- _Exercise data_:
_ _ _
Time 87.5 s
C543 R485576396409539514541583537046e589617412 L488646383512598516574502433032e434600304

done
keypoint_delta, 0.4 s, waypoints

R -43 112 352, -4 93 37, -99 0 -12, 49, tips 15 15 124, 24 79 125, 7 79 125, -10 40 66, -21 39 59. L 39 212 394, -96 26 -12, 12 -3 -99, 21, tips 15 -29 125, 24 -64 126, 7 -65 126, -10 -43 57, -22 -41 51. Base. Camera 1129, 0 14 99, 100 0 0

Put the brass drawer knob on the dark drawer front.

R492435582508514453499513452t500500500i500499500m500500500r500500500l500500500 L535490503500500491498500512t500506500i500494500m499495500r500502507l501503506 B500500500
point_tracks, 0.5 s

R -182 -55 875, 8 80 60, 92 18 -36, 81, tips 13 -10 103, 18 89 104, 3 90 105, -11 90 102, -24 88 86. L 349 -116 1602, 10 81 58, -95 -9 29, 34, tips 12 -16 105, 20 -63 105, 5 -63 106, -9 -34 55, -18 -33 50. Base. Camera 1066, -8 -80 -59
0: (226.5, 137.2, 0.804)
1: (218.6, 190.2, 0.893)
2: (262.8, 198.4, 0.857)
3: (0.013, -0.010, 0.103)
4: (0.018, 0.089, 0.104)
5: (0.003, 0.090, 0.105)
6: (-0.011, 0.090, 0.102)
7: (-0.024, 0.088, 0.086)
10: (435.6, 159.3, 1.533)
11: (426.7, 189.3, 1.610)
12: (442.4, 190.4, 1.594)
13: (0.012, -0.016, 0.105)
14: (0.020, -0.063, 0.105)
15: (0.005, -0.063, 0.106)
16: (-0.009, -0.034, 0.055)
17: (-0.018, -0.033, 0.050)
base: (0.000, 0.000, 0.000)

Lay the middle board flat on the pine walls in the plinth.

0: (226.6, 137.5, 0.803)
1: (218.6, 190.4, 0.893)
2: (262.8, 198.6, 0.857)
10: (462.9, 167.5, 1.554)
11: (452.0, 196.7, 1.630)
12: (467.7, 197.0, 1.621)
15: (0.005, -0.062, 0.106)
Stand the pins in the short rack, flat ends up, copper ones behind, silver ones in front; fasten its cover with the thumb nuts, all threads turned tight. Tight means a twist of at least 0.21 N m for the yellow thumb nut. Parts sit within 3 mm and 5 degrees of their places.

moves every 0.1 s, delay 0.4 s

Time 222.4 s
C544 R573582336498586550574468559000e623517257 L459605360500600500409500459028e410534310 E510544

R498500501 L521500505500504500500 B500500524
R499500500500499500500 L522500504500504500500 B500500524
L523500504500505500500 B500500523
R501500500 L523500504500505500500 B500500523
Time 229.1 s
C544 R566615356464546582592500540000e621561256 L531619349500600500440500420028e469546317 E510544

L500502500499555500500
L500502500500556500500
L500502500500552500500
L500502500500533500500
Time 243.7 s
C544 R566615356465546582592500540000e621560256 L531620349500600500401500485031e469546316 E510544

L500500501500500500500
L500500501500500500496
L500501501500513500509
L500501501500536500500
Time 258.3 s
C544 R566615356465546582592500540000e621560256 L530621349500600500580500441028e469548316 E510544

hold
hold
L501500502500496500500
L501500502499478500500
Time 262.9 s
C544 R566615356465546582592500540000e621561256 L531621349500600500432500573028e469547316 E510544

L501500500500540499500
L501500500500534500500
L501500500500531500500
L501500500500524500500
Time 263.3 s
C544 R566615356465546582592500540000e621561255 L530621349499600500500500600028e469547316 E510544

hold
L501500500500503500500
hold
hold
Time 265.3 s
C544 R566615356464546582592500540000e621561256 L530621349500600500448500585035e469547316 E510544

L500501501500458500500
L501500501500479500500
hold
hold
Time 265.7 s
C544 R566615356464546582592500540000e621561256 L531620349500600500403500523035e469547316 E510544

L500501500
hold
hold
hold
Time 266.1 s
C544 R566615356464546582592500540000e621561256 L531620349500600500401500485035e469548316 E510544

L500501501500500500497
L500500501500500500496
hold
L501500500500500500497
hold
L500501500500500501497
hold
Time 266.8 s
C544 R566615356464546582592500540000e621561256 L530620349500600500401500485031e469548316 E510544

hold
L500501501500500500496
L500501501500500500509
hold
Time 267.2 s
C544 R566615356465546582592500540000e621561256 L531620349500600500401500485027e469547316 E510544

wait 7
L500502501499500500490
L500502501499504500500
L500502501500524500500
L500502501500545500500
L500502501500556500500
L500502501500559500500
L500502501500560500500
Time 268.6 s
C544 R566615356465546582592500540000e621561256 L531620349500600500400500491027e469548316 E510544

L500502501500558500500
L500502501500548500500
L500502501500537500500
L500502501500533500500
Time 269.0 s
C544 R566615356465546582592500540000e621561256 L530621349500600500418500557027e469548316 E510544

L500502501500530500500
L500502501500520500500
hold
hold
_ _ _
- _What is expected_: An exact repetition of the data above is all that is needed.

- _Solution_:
Time 87.5 s
C543 R485576396409539514541583537046e589617412 L488646383512598516574502433032e434600304

done
keypoint_delta, 0.4 s, waypoints

R -43 112 352, -4 93 37, -99 0 -12, 49, tips 15 15 124, 24 79 125, 7 79 125, -10 40 66, -21 39 59. L 39 212 394, -96 26 -12, 12 -3 -99, 21, tips 15 -29 125, 24 -64 126, 7 -65 126, -10 -43 57, -22 -41 51. Base. Camera 1129, 0 14 99, 100 0 0

Put the brass drawer knob on the dark drawer front.

R492435582508514453499513452t500500500i500499500m500500500r500500500l500500500 L535490503500500491498500512t500506500i500494500m499495500r500502507l501503506 B500500500
point_tracks, 0.5 s

R -182 -55 875, 8 80 60, 92 18 -36, 81, tips 13 -10 103, 18 89 104, 3 90 105, -11 90 102, -24 88 86. L 349 -116 1602, 10 81 58, -95 -9 29, 34, tips 12 -16 105, 20 -63 105, 5 -63 106, -9 -34 55, -18 -33 50. Base. Camera 1066, -8 -80 -59
0: (226.5, 137.2, 0.804)
1: (218.6, 190.2, 0.893)
2: (262.8, 198.4, 0.857)
3: (0.013, -0.010, 0.103)
4: (0.018, 0.089, 0.104)
5: (0.003, 0.090, 0.105)
6: (-0.011, 0.090, 0.102)
7: (-0.024, 0.088, 0.086)
10: (435.6, 159.3, 1.533)
11: (426.7, 189.3, 1.610)
12: (442.4, 190.4, 1.594)
13: (0.012, -0.016, 0.105)
14: (0.020, -0.063, 0.105)
15: (0.005, -0.063, 0.106)
16: (-0.009, -0.034, 0.055)
17: (-0.018, -0.033, 0.050)
base: (0.000, 0.000, 0.000)

Lay the middle board flat on the pine walls in the plinth.

0: (226.6, 137.5, 0.803)
1: (218.6, 190.4, 0.893)
2: (262.8, 198.6, 0.857)
10: (462.9, 167.5, 1.554)
11: (452.0, 196.7, 1.630)
12: (467.7, 197.0, 1.621)
15: (0.005, -0.062, 0.106)
Stand the pins in the short rack, flat ends up, copper ones behind, silver ones in front; fasten its cover with the thumb nuts, all threads turned tight. Tight means a twist of at least 0.21 N m for the yellow thumb nut. Parts sit within 3 mm and 5 degrees of their places.

moves every 0.1 s, delay 0.4 s

Time 222.4 s
C544 R573582336498586550574468559000e623517257 L459605360500600500409500459028e410534310 E510544

R498500501 L521500505500504500500 B500500524
R499500500500499500500 L522500504500504500500 B500500524
L523500504500505500500 B500500523
R501500500 L523500504500505500500 B500500523
Time 229.1 s
C544 R566615356464546582592500540000e621561256 L531619349500600500440500420028e469546317 E510544

L500502500499555500500
L500502500500556500500
L500502500500552500500
L500502500500533500500
Time 243.7 s
C544 R566615356465546582592500540000e621560256 L531620349500600500401500485031e469546316 E510544

L500500501500500500500
L500500501500500500496
L500501501500513500509
L500501501500536500500
Time 258.3 s
C544 R566615356465546582592500540000e621560256 L530621349500600500580500441028e469548316 E510544

hold
hold
L501500502500496500500
L501500502499478500500
Time 262.9 s
C544 R566615356465546582592500540000e621561256 L531621349500600500432500573028e469547316 E510544

L501500500500540499500
L501500500500534500500
L501500500500531500500
L501500500500524500500
Time 263.3 s
C544 R566615356465546582592500540000e621561255 L530621349499600500500500600028e469547316 E510544

hold
L501500500500503500500
hold
hold
Time 265.3 s
C544 R566615356464546582592500540000e621561256 L530621349500600500448500585035e469547316 E510544

L500501501500458500500
L501500501500479500500
hold
hold
Time 265.7 s
C544 R566615356464546582592500540000e621561256 L531620349500600500403500523035e469547316 E510544

L500501500
hold
hold
hold
Time 266.1 s
C544 R566615356464546582592500540000e621561256 L531620349500600500401500485035e469548316 E510544

L500501501500500500497
L500500501500500500496
hold
L501500500500500500497
hold
L500501500500500501497
hold
Time 266.8 s
C544 R566615356464546582592500540000e621561256 L530620349500600500401500485031e469548316 E510544

hold
L500501501500500500496
L500501501500500500509
hold
Time 267.2 s
C544 R566615356465546582592500540000e621561256 L531620349500600500401500485027e469547316 E510544

wait 7
L500502501499500500490
L500502501499504500500
L500502501500524500500
L500502501500545500500
L500502501500556500500
L500502501500559500500
L500502501500560500500
Time 268.6 s
C544 R566615356465546582592500540000e621561256 L531620349500600500400500491027e469548316 E510544

L500502501500558500500
L500502501500548500500
L500502501500537500500
L500502501500533500500
Time 269.0 s
C544 R566615356465546582592500540000e621561256 L530621349500600500418500557027e469548316 E510544

L500502501500530500500
L500502501500520500500
hold
hold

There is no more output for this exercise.